Onno van der Hart and Danny Brom
Since the publication of our chapter on trauma-induced amnesia in Holocaust survivors, we have encountered very few survivors with similar experiences. However, there was one story told by Nathan Durst (personal communication, 2002), about a woman who believed and told people that she had been in an Indonesian camp during the Second World War. However, when in the 1980s she went through an extremely frightening medical procedure, she suddenly became flooded by partial memories of medical experiments carried out on her by Mengele. Subsequently, she started to remember that she had not been in Indonesia but in Auschwitz, later confirmed by a family member, who had seen her there.

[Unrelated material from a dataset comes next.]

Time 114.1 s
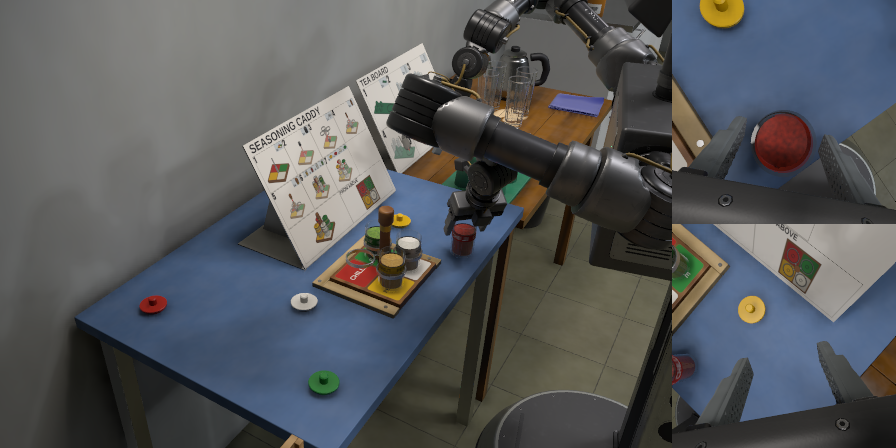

Since our previous publication we have developed our theoretical understanding of this dissociative amnesia, as we, in line with the DSM-IV (APA, 1994), call it now. From this understanding, some implications for the treatment of amnesia can be formulated. An essential feature of dissociative amnesia is its reversibility. However, we reiterate that in many of the examples provided in the chapter, delayed recall had not been reported, although the case mentioned above hints at the possibility of very late recall. For some survivors, such as Ava Landy, the continuation of the dissociative amnesia was very painful; for others it may have been a blessing in disguise, as Durlacher remarked about Jindra. Ava Landy similarly remarked about her own amnesia: “This ability to forget was probably my way of surviving emotionally as a child”. Indeed, O.K., who suffered from generalised amnesia, when confronted with salient reminders of her past, developed a severe, life-threatening crisis. However, she had reasons to be in therapy before this crisis occurred.